Yaka-TTS-Dataset
License:
NOODL-1.0
Steward:
Institute of African Digital HumanitiesTask: TTS
Release Date: 12/10/2025
Format: WAV, TSV
Size: 1.26 GB
Share
Description
Paired audio and text data on Yaka (also known as West Teke), a language spoken in Congo. The audio corpus consists of 7,648 clips read by one speaker for a total duration of 344 min 40.48 sec. The dataset also contains a mapping file of audio and text with 7,648 lines. Each line begins with the name of an audio file, followed by a tab and then the corresponding text excerpt. This dataset is suitable for TTS tasks.
Specifics
Licensing
Nwulite Obodo Open Data Licence 1.0 (NOODL-1.0)

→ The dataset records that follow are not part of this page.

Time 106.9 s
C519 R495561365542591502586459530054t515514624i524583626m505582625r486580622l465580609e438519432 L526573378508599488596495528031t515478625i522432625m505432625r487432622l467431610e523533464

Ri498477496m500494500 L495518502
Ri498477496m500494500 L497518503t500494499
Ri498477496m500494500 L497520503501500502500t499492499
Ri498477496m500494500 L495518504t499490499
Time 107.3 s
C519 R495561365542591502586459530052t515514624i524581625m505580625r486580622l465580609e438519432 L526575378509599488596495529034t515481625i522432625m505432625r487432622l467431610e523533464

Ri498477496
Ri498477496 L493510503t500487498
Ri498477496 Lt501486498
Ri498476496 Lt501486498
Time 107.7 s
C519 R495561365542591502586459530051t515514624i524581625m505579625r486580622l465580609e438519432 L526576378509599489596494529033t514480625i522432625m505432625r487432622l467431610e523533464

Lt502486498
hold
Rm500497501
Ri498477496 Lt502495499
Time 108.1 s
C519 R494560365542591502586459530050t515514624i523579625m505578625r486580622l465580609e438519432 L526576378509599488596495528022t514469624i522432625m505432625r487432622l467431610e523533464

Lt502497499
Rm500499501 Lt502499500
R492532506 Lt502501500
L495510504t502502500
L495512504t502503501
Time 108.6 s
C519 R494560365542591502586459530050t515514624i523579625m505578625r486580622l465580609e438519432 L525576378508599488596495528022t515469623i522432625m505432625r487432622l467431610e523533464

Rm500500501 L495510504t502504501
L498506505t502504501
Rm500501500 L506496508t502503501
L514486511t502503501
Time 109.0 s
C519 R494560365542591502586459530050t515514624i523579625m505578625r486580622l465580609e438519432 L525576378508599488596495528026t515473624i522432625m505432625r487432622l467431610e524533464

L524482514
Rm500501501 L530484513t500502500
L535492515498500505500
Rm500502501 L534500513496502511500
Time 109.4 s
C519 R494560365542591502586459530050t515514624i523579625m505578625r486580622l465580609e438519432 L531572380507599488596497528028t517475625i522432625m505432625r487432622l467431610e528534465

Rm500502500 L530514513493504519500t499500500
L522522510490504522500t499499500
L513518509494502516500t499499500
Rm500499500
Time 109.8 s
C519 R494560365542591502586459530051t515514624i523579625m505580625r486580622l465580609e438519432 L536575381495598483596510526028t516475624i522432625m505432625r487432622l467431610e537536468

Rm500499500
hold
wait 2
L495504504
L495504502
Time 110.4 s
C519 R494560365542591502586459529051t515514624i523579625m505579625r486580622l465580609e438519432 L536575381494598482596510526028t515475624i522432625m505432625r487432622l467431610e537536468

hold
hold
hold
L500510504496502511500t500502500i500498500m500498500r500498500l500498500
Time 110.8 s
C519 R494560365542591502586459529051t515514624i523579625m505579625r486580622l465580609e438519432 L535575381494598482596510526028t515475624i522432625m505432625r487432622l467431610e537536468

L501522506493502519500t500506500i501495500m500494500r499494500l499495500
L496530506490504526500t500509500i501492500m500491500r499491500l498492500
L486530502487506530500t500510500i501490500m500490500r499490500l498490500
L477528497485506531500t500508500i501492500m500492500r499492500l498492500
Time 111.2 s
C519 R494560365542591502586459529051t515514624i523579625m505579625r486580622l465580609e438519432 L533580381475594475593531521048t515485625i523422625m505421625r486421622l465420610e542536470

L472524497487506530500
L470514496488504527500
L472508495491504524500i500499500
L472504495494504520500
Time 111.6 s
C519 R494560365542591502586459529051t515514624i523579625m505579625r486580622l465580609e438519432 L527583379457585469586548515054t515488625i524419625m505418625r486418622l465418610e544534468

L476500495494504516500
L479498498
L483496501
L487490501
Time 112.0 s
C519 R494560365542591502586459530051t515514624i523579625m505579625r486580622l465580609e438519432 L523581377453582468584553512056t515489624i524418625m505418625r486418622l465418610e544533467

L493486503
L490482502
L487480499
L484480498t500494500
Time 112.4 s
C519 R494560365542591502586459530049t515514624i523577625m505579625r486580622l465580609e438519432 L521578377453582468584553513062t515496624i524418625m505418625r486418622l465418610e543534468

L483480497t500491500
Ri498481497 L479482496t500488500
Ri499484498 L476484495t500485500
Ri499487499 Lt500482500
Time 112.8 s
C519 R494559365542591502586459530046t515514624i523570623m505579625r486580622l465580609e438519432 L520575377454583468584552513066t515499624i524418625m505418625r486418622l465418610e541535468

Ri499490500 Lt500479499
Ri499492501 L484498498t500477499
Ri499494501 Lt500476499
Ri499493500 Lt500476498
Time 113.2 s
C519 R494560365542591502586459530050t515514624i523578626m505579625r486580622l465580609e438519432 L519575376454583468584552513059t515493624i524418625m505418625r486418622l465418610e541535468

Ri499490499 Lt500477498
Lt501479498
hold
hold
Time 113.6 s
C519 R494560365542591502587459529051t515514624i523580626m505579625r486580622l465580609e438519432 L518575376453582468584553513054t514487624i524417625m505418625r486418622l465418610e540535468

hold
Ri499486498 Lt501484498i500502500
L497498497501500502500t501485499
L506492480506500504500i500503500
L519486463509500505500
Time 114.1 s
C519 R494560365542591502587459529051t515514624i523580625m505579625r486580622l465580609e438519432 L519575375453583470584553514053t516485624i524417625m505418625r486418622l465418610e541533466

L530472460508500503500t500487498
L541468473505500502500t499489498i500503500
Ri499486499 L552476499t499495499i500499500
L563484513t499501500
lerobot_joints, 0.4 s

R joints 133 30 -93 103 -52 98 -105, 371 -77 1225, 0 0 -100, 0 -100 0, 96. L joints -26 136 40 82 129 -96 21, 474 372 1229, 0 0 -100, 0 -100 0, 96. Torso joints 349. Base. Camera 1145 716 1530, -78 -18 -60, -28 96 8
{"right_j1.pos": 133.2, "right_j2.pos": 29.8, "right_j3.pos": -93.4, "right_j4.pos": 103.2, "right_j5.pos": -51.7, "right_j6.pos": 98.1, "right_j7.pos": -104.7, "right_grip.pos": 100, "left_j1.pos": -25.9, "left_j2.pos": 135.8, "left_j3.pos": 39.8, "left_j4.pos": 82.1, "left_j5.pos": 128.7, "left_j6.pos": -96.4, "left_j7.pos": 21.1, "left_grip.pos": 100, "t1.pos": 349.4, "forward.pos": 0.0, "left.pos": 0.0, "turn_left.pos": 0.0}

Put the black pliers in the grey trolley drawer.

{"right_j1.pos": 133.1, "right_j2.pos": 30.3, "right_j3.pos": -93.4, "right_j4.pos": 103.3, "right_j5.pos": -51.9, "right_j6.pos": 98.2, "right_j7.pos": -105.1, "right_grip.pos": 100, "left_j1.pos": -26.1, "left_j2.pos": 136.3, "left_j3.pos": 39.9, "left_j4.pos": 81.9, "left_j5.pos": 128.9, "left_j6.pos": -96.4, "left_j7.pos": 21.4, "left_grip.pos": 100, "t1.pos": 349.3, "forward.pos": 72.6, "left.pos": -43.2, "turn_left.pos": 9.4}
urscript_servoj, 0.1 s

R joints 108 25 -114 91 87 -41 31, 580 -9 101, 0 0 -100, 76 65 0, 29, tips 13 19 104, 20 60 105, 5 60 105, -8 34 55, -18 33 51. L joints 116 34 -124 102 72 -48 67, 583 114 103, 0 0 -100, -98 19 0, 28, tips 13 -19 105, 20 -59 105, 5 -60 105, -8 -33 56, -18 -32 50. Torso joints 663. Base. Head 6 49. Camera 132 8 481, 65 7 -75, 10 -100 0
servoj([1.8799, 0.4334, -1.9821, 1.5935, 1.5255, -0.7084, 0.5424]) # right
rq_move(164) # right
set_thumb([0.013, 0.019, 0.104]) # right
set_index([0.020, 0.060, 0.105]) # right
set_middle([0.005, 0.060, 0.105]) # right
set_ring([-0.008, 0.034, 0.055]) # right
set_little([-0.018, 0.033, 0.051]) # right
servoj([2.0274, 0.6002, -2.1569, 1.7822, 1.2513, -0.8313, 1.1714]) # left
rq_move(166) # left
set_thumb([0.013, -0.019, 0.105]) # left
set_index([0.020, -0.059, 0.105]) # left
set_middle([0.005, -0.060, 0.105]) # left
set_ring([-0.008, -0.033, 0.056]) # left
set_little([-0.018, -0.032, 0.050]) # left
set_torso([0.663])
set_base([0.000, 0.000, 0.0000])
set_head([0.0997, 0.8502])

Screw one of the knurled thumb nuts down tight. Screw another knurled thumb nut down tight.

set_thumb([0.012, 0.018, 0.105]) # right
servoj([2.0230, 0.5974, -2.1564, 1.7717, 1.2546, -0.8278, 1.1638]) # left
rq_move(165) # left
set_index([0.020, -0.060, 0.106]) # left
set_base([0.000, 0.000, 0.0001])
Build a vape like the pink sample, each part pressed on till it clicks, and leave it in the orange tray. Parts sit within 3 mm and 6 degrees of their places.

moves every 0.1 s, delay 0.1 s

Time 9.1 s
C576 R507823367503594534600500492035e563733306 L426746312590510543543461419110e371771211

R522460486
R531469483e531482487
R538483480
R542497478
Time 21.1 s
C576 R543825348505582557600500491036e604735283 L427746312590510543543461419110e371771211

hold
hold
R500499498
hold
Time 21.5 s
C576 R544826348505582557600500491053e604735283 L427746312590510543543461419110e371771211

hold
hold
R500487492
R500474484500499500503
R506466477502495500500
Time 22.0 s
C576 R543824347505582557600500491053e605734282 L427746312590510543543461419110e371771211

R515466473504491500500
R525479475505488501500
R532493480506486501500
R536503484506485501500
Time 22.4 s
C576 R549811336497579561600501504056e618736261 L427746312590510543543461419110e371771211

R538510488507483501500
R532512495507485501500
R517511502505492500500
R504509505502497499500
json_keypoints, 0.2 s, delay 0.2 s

https://licensingafricandatasets.com/nwulite-obodo-licenseConsiderations
Restrictions/Special Constraints
Although the transcription of the audio recording was created using a standardised writing system, it may not reflect the standard used by the wider Yaka community. This is often the case in communities using a low-resource language, where different writing standards may be in use. Therefore, this should be taken into account when using this dataset for TTS and ASR tasks. Ideally, the resulting TTS or ASR models should explicitly state which writing system was used.
Forbidden Usage
Generative AI, reproduction, duplication, modification, augmentation, copying, distribution, transmission, display, sale, transfer, publication or creation of derivative works without the explicit permission of the the legal owner of the dataset.
Processes
Intended Use
The dataset is suitable for speech-related tasks. - Automatic speech recognition (ASR): Audio–text alignment allows the training or evaluation of speech recognition models for Yaka, which is a valuable tool for language technology. Please be aware that the read sentences are written in a writing standard, which may co-exist with other writing standards within the Yaka community. - Text-to-speech (TTS): The dataset contains clean sentence–audio pairs read by the same speaker, totalling 5.7 hours. This makes the dataset suitable for training or evaluating text-to-speech models. Again, note that the writing standard may be just one of several in use within the community.
Metadata
Language
Yaka is spoken by 36,000 people (Ethnologue 2018) living in the Sibiti district of the Lekoumou department of the Republic of Congo. The language is classified as Niger-Congo, Atlantic-Congo, Volta-Congo, Benue-Congo, Bantoid, Southern, Narrow Bantu, Northwest, B. Teke (B.73). The ISO code is [iyx]. Alternate names include lyaa, lyaka, West Teke, and Yaa
Variants
Yaka language has lexical similarities with several other languages: 91% with Laali [lli], 74% with Tsaayi [tyi], and 69% with Tyee [tyx] (SIL-Congo 2022).
Alphabet
The alphabet used to create transcriptions of audio files that constitute this dataset is Latin-based. It contains the following characters: a b c d e f g h i j k l m n ŋ o p r s t u v w y z á à é è ó ò
Source
This dataset was created using self-audio recordings of a male native speaker. The speaker then transcribed the recordings. This task aimed to produce datasets suitable for developing text-to-speech models for the Yaka language. The speaker was guided through the process using open questions provided by the research coordinator.
Domain
The questions which prompted the speech recorded by the native speaker of Yaka covered a variety of domains relevant to the cultural practices of the Yaka community, and pertained to mostly the following genres: procedural, opinion and philosophical.
Size
Total size is 1,26 GB
Structure
The dataset contains 7,648 audio clips and a mapping file of audio and text with 7,648 lines. Each line begins with the name of an audio file, followed by a tab and then the corresponding text excerpt.
Sample
Yaka_TTS_01_T0_T1.wav Baanabo, mabwé mabéné !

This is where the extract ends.